I confessed my worries to him, and indulged myself every now and then in a complaint or two about my own situation, since I hated to burden Ned. His asthma had grown much worse as business declined, and he had started drinking a bit.

Bobby said numberless times, “I’ll find backers and have the restaurant going in another year, two at the most. We can all run it. Everything will turn out all right.”

I told him, “That’s easy for you to say. You’re young.”

“You’re young, too,” he said. “I mean, you’re young for your age? You’ll love being head chef, wait and see.”

“I am not going to be head anything.”

“Yes you will. You’ll want to when you see the place I’m going to build for you. Come on, Alice? Tell me you’re behind me, and I’ll build the best restaurant in Ohio.”

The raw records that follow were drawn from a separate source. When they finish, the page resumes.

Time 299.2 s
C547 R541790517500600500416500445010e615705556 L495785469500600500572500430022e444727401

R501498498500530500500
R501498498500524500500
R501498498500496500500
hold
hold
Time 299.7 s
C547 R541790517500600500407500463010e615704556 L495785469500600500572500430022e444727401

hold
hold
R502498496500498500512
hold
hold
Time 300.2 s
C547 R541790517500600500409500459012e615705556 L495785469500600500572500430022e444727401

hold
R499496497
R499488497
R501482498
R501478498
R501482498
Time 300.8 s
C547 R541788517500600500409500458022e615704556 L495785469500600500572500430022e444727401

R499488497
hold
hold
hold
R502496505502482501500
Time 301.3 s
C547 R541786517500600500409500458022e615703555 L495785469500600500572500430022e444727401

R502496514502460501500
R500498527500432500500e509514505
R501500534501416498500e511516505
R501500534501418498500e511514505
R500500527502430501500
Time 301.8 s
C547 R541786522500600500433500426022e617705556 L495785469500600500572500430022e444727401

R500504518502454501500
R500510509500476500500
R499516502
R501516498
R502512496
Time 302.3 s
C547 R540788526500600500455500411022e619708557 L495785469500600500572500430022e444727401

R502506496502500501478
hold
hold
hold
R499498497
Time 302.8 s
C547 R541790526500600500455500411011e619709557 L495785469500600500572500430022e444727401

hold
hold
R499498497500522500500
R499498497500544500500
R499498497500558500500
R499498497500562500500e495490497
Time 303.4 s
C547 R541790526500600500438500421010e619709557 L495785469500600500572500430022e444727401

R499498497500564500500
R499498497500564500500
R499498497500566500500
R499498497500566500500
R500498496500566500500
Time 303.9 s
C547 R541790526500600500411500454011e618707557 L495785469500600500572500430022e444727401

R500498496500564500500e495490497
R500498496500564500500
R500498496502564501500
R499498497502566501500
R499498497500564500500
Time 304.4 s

A man at the next table glanced our way. He was fiftyish, trim and successful-looking in a slate-colored suit. I could see the question in his eyes: older woman, severe of face but not utterly through with her own kind of beauty, lunching with avid, handsome young man. For a moment I followed the thread of his imagination as he saw Bobby and me out of the restaurant and up to a rented room where afternoon light slanted in through the blinds.

Bobby leaned forward, his big hands splayed on the tabletop. I reached out and lightly touched his broad, raw fingers with my own.

“All right,” I said. “If you’re really all that determined to start a restaurant, count me in. I’ll do whatever I can to help you.”

“Good,” he said, and his eyes actually glowed with the possibility of tears.

He opened his restaurant less than a year later. Perhaps he’d been too much in a rush. If he’d waited until he knew more about the business, he might have done better. But he kept insisting he was ready, and I can only speculate whether Ned’s dwindling fortunes had any bearing on Bobby’s own sense of urgency. He got backing from a rather dubious-looking character named Beechum, a man with cottony hair brushed forward over his bald spot and several heavy silver-and-turquoise rings on his thin white fingers. This Beechum owned, or claimed to own, a prosperous string of coin laundries, and envisioned, or so Bobby said, similar success in the realm of Southern cooking.